21/12/2010

CHAP.4 Stories of Hope, nonsences and Disillusions (Rad Party)

Mon malheur était complexe, et pourtant si simple par rapport aux malheurs du monde. Séparation, disparition, douleur, manque. Tout ça sans raison. Je souffrais depuis bien trop longtemps déjà et je ne savais pas pourquoi. Si j’y pensais, d’une manière précise, je ne savais pas par où commencer. Et j’étais bien obligé, pour donner une image compréhensible de ce qui m’étais arrivé, d’en faire une relation qui sonnait comme un fait divers, comme une lamentable bavure ordinaire, avec ce qu’il faut de détresse pour faire dresser l’oreille d’un quelconque humain, et avec ce qu’il subsiste de dérisoire pour qu’on l’oublie vite…
Je me suis affalé dans mon canapé et poussé les potards de ma chaîne hi-fi sur onze. Les premières notes de « The Proximity Effect », de Nada Surf se sont glissées dans la pièce. Plus mélo, tu meurs. Je me suis allumé une cigarette, dans l’obscurité totale et les volutes se sont mélées à la musique. Le moment aurait pu être d’une étrange beauté si il n’avait pas été aussi routinier. Tous les soirs à la fermeture du magasin, je regagnais ma turne, près d’Alésia, je m’enfilais les disques de powerpop par dizaines et je broyais du noir. On se serait cru dans une mauvaise adaptation de Dostoïevski.
Bien sûr, j’aurait pu tenter de me suicider, pour voir. En finir avec ce qui n’était plus une vie, mais qui l’était encore, puisque j’étais là, dans ce minuscule appartement à la limite de l’insalubre et que c’était donc que j’attendais quelque chose, puisque j’étais là, dans cet appartement.
Ma relation avec Inês avait duré trois ans. On s’était même marié, un an presque.
Une vieille histoire, à mon échelle, au moins aussi ancienne que ma passion viscérale pour le punk rock. Trois ans de bonheur un peu replet, quand on approche de la trentaine sans vraiment avoir les couilles d’embrasser ce cap fatidique, qui nous gonfle tellement, pourtant, dans les comédies françaises avec Romain Duris. Mais on apprend à se persuader d’être heureux, on se donnait les moyens d’être bien, un intime réglé, une connivence maîtrisée, la joie du calme. Ma musique, bien sûr, quelques coups de riffs dans le quotidien, cette occupation qui faisait couler le temps plus vite et ces préoccupations que nous partagions.
Et puis tout s’était effrité lentement, une érosion au ralenti. Et elle était partie, c’est aussi con que ça. Je me retrouvais seul, dans l’appartement parisien, je me refaisais des marques, je réapprenais à manger froid et mal, j’écoutais très fort, les disques de crust-hardcore qu’Inês ne supportait pas, je sortais beaucoup en cherchant à me persuader qu’on est mieux seul, au cinéma.

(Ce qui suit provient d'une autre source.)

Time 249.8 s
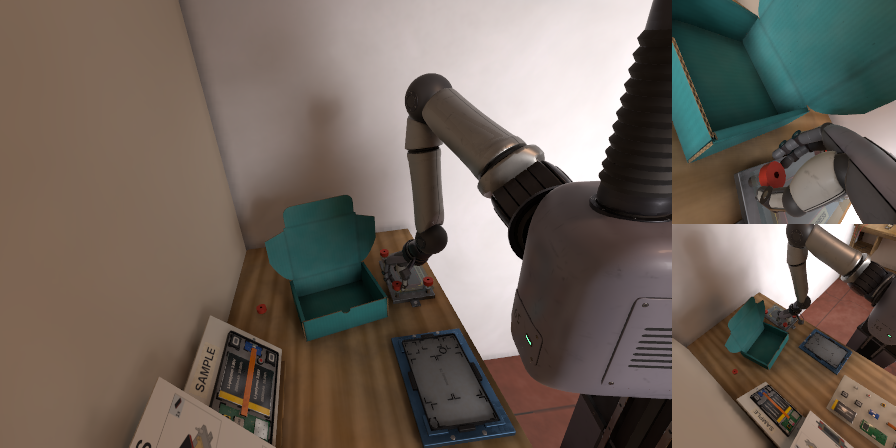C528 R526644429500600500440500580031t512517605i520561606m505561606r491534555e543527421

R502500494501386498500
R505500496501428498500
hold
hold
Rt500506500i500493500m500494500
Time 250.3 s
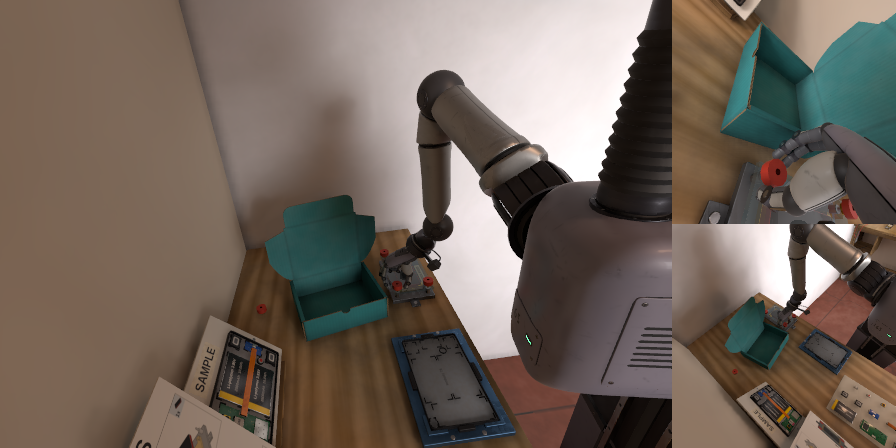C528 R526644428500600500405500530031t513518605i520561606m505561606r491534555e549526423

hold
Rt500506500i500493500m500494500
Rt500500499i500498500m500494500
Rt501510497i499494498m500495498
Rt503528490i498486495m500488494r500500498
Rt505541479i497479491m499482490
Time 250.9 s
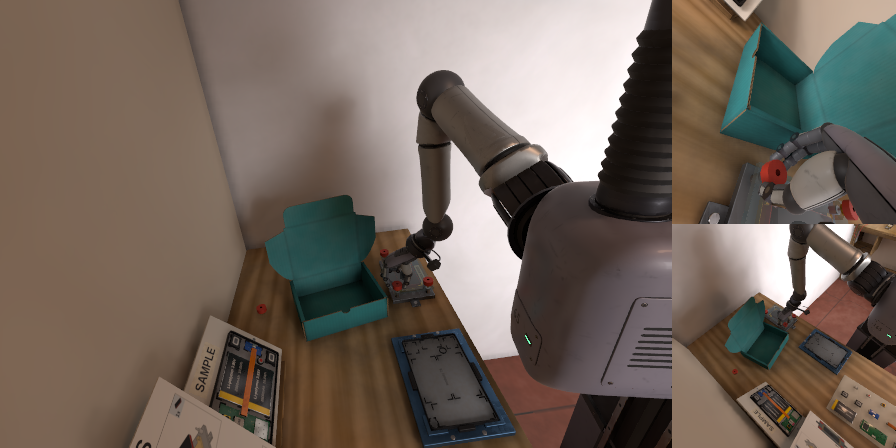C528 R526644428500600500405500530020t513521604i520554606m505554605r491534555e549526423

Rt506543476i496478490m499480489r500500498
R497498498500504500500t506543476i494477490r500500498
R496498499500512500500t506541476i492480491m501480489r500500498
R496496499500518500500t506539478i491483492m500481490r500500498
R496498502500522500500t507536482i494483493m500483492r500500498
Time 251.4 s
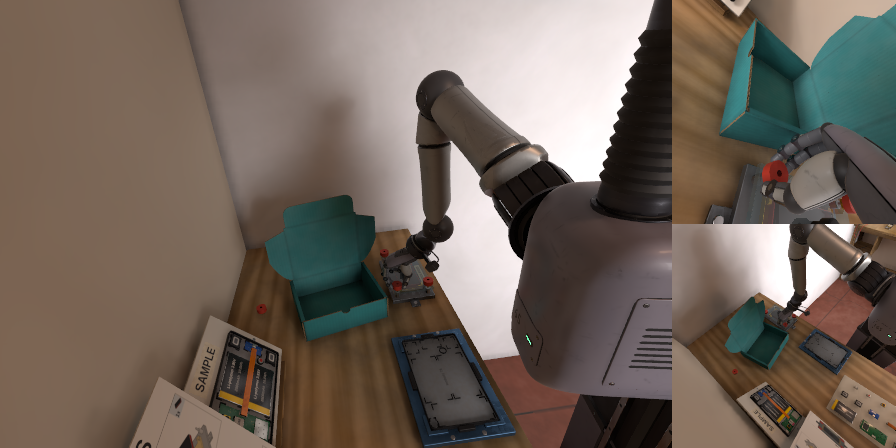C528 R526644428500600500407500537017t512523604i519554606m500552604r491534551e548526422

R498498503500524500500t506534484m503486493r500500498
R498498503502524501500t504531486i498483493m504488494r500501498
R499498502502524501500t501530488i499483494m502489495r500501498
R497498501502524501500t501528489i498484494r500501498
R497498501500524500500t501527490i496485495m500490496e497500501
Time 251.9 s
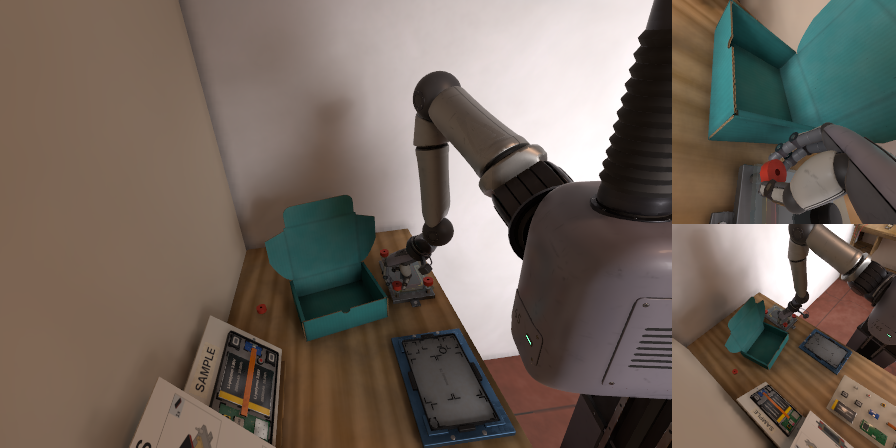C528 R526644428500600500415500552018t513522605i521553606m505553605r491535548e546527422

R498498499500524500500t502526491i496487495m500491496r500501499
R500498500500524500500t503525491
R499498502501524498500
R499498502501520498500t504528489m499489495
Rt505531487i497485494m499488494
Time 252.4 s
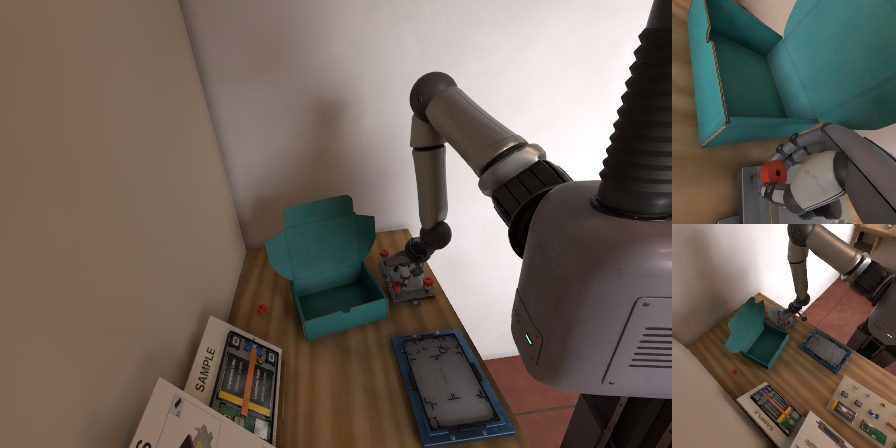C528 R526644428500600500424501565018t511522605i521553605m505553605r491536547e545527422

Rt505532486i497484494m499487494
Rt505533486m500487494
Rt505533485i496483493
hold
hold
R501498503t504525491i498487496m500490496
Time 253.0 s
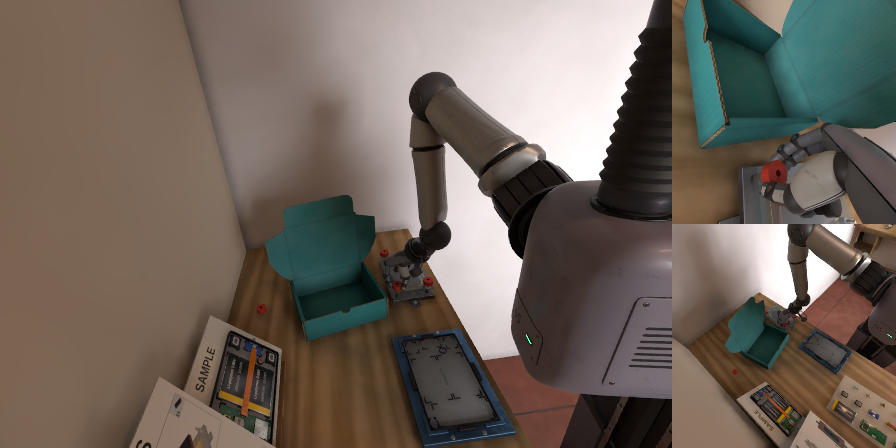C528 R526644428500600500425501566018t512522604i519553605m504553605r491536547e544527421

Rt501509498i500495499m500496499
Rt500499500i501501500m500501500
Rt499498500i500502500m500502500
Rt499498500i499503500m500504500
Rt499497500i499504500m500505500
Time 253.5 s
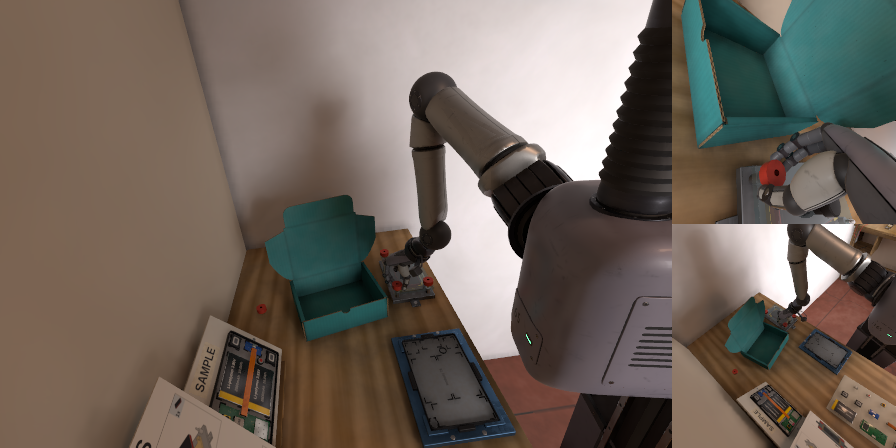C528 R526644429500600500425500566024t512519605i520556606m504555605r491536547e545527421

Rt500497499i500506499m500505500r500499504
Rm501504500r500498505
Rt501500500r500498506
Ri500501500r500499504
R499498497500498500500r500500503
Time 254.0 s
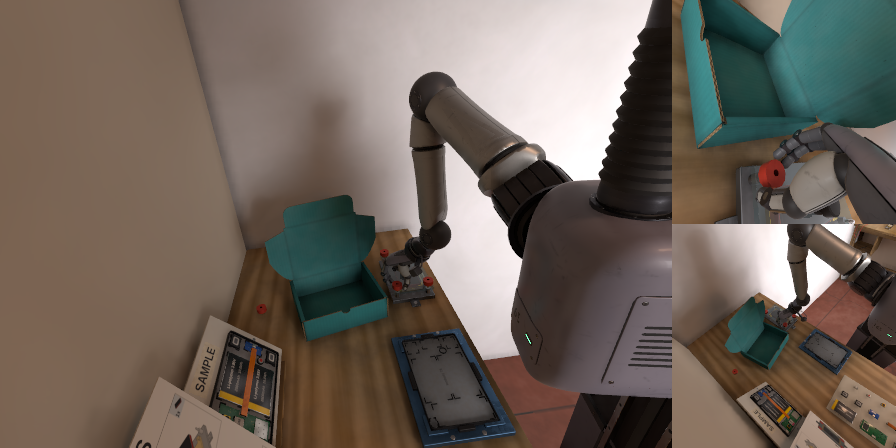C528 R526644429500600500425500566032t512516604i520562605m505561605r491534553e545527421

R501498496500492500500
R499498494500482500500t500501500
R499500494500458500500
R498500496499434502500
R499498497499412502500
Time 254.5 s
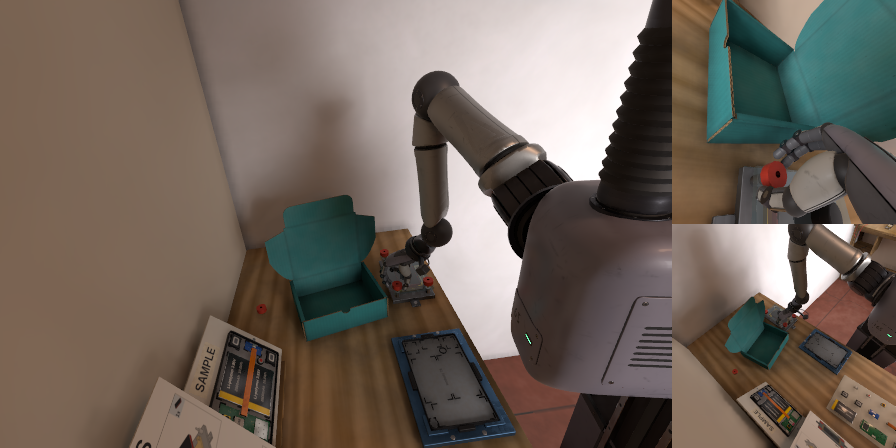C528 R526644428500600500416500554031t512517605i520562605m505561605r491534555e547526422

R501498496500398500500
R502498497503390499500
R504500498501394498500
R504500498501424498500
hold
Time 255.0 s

J’avais violemment plongé dans le désespoir, la tête sous l’eau, j’avais mis trois mois à boire ma douleur, mais avec, derrière la tête, comme un virus, cette mauvaise pensée, elle avait payé et perdu, je venais de perdre une femme, un amour qui n’était pa complètement parfait, puisque tout ça était terminé.
Et puis, petit à petit, j’avais réglé ce substrat des souvenirs vivaces d’Inês et j’avais décidé de bosser. D’abord trois morceaux de folk sous méthadone que j’avais produit avec quelques économies, puis la reprise de la boutique, anciennement antiquaire de la rue des Cannettes. Je décidais de tenter, de chercher la seule solution pour redevenir neuf, pour me restructurer, pour affronter à nouveau le temps.
Et j’ai eu le temps de ressasser, dans le vague, le vide, le presque-rien ou l‘à-peu-près, Rien ne tenait. A part l’amour. Une histoire d’amour, le coup de foudre, un truc tout bête. C’était la seule solution, la seule réalité qui justifiait son départ.
Alors, on ne se suicide pas pour ça.
Pour ne pas avoir à repleurer, en pensant à ses bras enlaçant ma taille, à l’oreiller toujours en travers, à ses débardeurs noir, ceux qu’elle ne mettait que la nuit, la bouteille de Coca Light près du lit, aux disques mille fois écouté, je suis ressorti.
Il fallait bien commencer.
Personne ne le ferait à ma place.
J’ai avalé un café au petit bar, presque au pied de l’immeuble. Peu de monde. Au mur des paysages colorés et des photos de Capa. Et j’ai encore mis un petit moment à griffonner BALKANS sur un coin de nappe.